Only IDs are generated for large data files per line

Source: Internet
Author: User

only IDs are generated for large data files per line

4 Main ideas:

1 single Thread processing

2 Common multithreading

3 Hive

4 Hadoop

Search for some references


Hadoop in Action notes-2, Hadoop input and output

https://book.douban.com/annotation/17068812/

Textinputformat : File offset : Entire row of data

But this offset, it seems, is in the offset of a file, not the overall.

Generate auto-increment Id in Map-reducejob

http://shzhangji.com/blog/2013/10/31/generate-auto-increment-id-in-map-reduce-job/

Generate Unique customer Id/insert uniquerows in hive

Http://stackoverflow.com/questions/26855003/generate-unique-customer-id-insert-unique-rows-in-hive

Need to add auto increment column in atable using hive

Http://stackoverflow.com/questions/23082763/need-to-add-auto-increment-column-in-a-table-using-hive

https://hadooptutorial.info/writing-custom-udf-in-hive-auto-increment-column-hive/

Here make sure this addition of annotation@UDFType (stateful = true) is required otherwisecounter value would not Get increment in the Hive column, it'll just returnvalue 1 for all the rows and not the actual row number.

Finally, I took the scheme of writing UDF with Hive.

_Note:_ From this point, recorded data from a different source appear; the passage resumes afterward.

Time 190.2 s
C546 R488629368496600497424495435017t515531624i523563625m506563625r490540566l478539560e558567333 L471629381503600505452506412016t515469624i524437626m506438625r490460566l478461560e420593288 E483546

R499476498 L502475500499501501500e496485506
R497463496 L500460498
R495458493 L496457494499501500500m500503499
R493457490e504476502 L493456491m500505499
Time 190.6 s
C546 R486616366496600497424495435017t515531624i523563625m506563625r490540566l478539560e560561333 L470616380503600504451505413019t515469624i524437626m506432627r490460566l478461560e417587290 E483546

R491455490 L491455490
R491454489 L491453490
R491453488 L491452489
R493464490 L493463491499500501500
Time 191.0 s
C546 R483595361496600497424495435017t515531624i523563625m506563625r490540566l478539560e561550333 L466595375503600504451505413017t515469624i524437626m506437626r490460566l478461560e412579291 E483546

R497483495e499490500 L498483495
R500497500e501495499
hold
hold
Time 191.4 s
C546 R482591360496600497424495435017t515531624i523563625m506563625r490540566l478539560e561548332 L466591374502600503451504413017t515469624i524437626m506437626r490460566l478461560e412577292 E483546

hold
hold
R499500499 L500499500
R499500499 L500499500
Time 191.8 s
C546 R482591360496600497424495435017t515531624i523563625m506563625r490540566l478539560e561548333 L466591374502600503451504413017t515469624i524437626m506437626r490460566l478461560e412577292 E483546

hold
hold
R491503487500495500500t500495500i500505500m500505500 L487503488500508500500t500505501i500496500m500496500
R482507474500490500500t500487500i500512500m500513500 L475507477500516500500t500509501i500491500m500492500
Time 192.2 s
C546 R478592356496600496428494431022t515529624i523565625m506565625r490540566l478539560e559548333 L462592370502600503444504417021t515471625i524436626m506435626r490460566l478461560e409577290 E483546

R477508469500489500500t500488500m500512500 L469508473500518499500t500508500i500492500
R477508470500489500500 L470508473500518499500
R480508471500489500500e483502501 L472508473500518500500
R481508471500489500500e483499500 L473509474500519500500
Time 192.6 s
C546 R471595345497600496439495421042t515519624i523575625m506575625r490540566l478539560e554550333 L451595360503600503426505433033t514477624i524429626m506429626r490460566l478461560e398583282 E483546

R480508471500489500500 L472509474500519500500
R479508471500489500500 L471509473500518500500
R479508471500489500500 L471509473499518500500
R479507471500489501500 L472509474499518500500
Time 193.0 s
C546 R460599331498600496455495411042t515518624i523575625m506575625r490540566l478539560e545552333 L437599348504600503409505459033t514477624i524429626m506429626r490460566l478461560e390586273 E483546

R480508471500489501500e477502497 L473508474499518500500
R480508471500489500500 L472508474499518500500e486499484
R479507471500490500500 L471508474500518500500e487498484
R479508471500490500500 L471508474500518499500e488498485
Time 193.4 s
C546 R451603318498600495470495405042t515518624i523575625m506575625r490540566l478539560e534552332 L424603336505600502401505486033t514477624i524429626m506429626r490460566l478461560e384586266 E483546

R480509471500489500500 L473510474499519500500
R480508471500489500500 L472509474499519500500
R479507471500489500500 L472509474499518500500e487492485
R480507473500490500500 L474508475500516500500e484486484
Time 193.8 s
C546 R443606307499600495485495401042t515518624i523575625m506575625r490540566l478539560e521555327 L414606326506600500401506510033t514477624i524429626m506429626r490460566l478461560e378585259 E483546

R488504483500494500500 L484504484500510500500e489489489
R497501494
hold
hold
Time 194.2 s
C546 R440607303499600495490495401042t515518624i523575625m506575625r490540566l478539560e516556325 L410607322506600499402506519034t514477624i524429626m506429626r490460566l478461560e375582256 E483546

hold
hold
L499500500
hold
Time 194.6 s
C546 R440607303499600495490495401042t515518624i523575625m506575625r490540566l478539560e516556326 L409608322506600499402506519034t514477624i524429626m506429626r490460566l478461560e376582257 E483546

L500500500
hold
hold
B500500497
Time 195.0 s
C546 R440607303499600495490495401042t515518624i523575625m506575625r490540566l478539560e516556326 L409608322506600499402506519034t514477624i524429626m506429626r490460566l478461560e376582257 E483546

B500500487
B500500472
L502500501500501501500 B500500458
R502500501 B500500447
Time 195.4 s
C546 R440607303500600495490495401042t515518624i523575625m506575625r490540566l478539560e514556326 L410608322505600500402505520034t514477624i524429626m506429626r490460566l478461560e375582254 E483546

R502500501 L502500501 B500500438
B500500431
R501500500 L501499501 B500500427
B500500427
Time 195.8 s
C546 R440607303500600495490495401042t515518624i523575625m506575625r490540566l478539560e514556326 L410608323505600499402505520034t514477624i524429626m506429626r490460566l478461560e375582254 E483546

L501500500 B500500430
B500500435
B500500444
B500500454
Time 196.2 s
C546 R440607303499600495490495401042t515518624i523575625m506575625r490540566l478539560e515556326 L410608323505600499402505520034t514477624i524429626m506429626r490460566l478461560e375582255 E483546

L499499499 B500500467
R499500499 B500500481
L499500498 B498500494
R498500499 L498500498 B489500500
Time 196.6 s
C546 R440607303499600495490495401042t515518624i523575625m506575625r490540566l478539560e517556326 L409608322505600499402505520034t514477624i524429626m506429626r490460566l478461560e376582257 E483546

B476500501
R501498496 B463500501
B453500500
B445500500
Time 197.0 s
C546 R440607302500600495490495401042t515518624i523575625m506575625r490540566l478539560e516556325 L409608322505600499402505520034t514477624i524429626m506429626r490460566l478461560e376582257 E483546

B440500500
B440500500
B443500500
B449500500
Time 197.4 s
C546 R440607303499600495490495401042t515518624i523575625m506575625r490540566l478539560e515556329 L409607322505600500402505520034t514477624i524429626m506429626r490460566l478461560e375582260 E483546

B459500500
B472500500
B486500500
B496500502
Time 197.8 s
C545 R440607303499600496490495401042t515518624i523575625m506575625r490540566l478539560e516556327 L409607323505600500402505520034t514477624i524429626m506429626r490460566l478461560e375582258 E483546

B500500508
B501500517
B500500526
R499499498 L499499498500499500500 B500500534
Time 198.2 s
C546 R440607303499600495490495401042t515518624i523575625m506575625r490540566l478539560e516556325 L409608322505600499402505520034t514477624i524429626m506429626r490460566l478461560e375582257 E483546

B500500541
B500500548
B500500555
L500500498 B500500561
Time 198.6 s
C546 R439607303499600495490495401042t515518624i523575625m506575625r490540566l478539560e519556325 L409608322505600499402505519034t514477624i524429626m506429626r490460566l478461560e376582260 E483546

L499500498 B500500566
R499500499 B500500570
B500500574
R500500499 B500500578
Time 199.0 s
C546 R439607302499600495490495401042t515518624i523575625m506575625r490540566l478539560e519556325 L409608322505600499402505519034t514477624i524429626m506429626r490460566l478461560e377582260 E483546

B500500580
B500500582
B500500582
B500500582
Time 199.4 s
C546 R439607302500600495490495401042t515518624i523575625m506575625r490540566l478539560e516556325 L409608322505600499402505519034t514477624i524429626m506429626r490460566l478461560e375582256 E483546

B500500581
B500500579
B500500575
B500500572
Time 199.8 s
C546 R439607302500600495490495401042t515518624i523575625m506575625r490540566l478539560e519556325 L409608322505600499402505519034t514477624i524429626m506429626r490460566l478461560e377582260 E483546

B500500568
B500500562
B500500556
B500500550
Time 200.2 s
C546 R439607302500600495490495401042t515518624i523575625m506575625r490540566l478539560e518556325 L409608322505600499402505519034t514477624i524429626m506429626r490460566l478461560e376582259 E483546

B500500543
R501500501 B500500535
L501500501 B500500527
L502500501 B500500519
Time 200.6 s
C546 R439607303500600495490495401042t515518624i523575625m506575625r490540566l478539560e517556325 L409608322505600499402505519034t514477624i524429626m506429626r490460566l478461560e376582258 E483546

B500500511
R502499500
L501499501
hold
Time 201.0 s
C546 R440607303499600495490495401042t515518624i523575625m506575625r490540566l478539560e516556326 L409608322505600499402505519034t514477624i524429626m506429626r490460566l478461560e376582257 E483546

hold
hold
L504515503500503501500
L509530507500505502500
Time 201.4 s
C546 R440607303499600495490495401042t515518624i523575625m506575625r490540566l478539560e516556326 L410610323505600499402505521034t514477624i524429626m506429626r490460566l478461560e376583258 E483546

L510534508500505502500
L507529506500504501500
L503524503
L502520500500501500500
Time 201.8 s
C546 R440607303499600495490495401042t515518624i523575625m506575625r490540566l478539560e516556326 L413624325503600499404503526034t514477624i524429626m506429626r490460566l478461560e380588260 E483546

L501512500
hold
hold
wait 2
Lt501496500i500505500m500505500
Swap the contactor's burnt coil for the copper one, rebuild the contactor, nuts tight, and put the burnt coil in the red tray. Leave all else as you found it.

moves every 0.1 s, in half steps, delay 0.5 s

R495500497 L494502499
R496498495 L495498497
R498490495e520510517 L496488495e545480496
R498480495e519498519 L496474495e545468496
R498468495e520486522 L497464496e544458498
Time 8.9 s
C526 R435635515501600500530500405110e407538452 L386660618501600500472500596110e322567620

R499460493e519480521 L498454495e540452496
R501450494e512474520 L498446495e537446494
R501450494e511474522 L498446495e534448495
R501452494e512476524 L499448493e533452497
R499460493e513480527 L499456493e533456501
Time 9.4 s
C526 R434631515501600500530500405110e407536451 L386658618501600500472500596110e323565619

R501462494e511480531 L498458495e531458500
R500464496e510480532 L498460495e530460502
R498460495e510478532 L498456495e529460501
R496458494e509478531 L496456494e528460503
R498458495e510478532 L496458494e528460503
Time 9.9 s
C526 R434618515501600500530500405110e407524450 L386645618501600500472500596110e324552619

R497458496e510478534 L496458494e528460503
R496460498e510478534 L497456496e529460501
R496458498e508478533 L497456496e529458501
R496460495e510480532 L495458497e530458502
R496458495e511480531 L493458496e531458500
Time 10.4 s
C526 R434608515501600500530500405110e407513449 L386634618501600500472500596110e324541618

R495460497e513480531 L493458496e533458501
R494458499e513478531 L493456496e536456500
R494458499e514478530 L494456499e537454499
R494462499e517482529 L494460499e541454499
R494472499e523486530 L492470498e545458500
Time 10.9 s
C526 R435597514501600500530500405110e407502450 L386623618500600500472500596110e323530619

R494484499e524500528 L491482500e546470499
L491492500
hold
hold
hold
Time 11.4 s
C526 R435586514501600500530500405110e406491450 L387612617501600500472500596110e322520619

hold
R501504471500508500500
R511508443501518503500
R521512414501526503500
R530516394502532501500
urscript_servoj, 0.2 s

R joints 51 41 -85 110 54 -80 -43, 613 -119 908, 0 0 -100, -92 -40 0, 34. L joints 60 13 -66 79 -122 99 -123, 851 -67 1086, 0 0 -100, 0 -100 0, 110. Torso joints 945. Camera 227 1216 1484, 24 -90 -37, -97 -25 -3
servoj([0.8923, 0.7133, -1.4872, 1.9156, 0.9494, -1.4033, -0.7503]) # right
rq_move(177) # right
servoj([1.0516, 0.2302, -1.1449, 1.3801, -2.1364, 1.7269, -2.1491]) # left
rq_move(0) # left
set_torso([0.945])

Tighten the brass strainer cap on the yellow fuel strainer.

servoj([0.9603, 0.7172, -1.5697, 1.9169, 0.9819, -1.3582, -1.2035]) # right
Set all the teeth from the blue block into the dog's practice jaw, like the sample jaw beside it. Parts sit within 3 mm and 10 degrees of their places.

Package hive.udf;/** * Licensed to the Apache software Foundation (ASF) under one * or more contributor license agreements  .  See the NOTICE file * Distributed with this work for additional information * regarding copyright ownership. The ASF licenses this file * under the Apache License, Version 2.0 (The * "License");  You are not a use of this file except in compliance * with the License. Obtain a copy of the License at * * http://www.apache.org/licenses/LICENSE-2.0 * * unless required by applicab Le law or agreed into writing, software * Distributed under the License is distributed on a "as is" BASIS, * without WAR Ranties or CONDITIONS of any KIND, either express OR implied. * See the License for the specific language governing permissions and * limitations under the License. */import Org.apache.hadoop.hive.ql.exec.description;import Org.apache.hadoop.hive.ql.exec.udf;import org.apache.hadoop.hive.ql.udf.udftype;/** * udfrowsequence. */@Description (name = "Row_sequencE ", value =" _func_ ()-Returns a generated row sequence number starting from 1 ") @UDFType (deterministic = False, Statef  UL = true) The//stateful parameter is necessary for public class Udfrowsequence extends udf{private int result;  Public udfrowsequence () {result=0;    } public int Evaluate () {result++;  return result; }}//End Udfrowsequence.java

This article linger

This article link: http://blog.csdn.net/lingerlanlan/article/details/46430747



Copyright notice: This article Bo Master original articles, blogs, without consent may not be reproduced.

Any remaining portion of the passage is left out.